Redacción Deporpress | La necesidad se abre paso en el Heliodoro. Todas las visiones del encuentro entre Tenerife y Amorebieta coinciden en un nexo común: se llevó los tres puntos quien realmente lo necesitaba por cuestiones clasificatorias, ya que los vascos llegaban a la isla jugándose su supervivencia en la categoría, a la que intentan aferrarse tras llevarse los tres puntos en el equipaje de vuelta.
Los compañeros de Diario de Avisos han enfocado su crónica con el siguiente titular: “El Amorebieta también saca provecho del Rodríguez López”. En su descripción del choque, expresan que el Tenerife “no ofreció una mala versión”, pero que fue “castigado por una de esas penas máximas modernas que llegó al inicio de la segunda mitad”. Con el gol en contra, “el Amorebieta defendía plácidamente y al Tenerife le silbaban sus seguidores, cansados de la mediocridad de la temporada”. Decepción con un resultado que se quedó como estaba.
El periódico El Día titula en su crónica: “Cuando la necesidad aprieta”. Dentro de sus líneas, describen que el Tenerife fue un equipo “descomprimido”, mientras que el Amorebieta estuvo “activado”, en clara referencia a que “cuando un equipo no se juega nada y se enfrenta a otro que se lo juega todo, se suele notar quién necesita verdaderamente los puntos”. A raíz del gol visitante, expresan que el equipo blanquiazul reaccionó “de manera atropellada, con desorden”, donde ni siquiera los relevos llegaron a “agitar el frente de ataque”. Porque hasta el disparo a la madera de Roberto evitó que se diera un mejor final. “Ni fortuna, ni efecto Heliodoro, ni arreón final. Nada de nada. El Tenerife se marchó con gritos de ‘fuera, fuera’”.

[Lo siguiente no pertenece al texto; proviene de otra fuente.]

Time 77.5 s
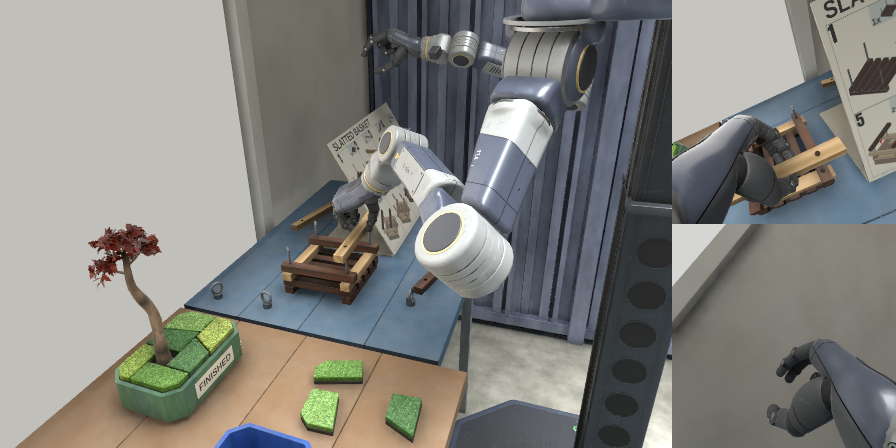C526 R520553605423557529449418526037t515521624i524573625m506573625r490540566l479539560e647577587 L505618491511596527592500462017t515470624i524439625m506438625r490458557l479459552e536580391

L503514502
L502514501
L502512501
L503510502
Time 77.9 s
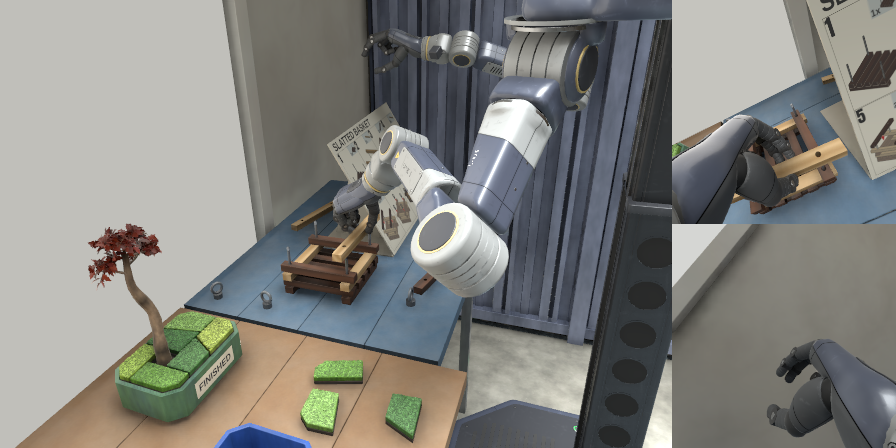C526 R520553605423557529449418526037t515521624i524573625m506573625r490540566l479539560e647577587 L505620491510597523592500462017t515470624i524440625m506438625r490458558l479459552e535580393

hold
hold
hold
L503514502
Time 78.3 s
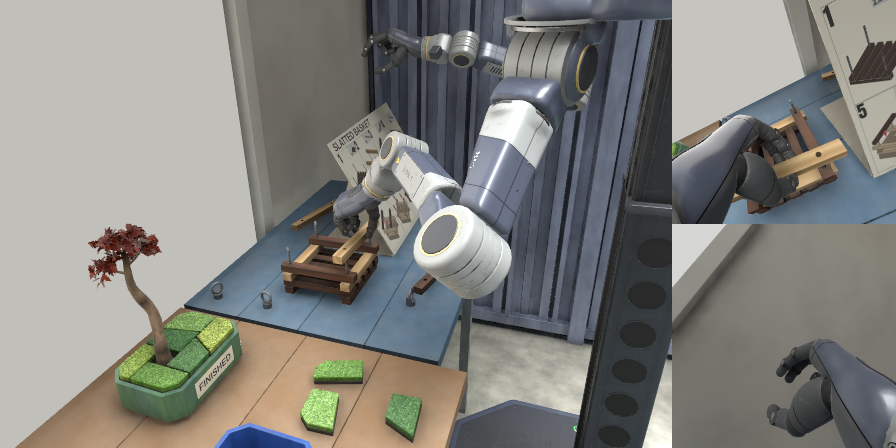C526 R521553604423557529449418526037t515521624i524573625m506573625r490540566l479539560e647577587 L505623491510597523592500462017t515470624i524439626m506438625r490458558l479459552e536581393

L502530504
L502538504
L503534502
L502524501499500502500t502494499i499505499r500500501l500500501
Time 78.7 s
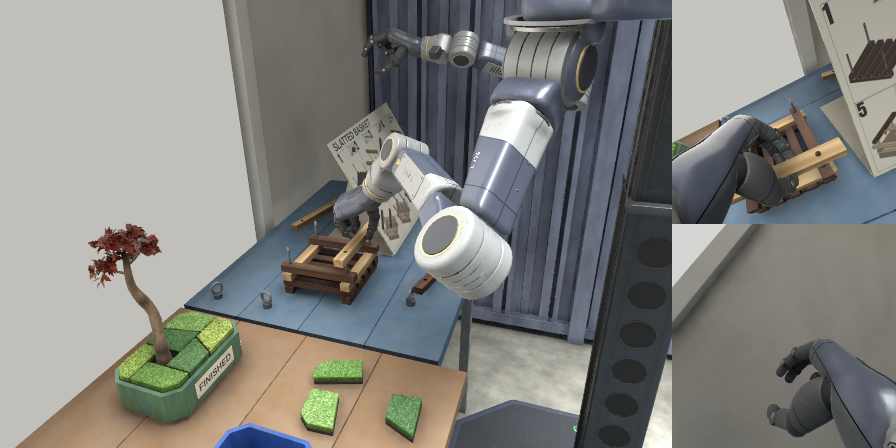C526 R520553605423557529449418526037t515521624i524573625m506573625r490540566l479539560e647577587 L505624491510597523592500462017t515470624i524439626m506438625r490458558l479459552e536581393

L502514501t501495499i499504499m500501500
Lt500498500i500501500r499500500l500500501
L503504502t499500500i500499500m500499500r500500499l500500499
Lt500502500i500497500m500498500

Al otro lado de la península, el diario DEIA titula que “Unzueta acerca un poco más la salvación al Amorebieta”. A ellos tampoco se les pasó de largo el cabreo del respetable. “Sufrieron el enfado de su público, que por momentos no aprobó la intensidad del juego de los tinerfeños”. No obstante, destacan que la primera mitad fue “divertida y dinámica, en la que el Tenerife empezó a acosar el área del Amorebieta”, dando luego a una “segunda parte más calmada”. Con el 0-1, “al conjunto azul no le interesaba arriesgar y el Tenerife no encontraba demasiada motivación para pisar área rival”.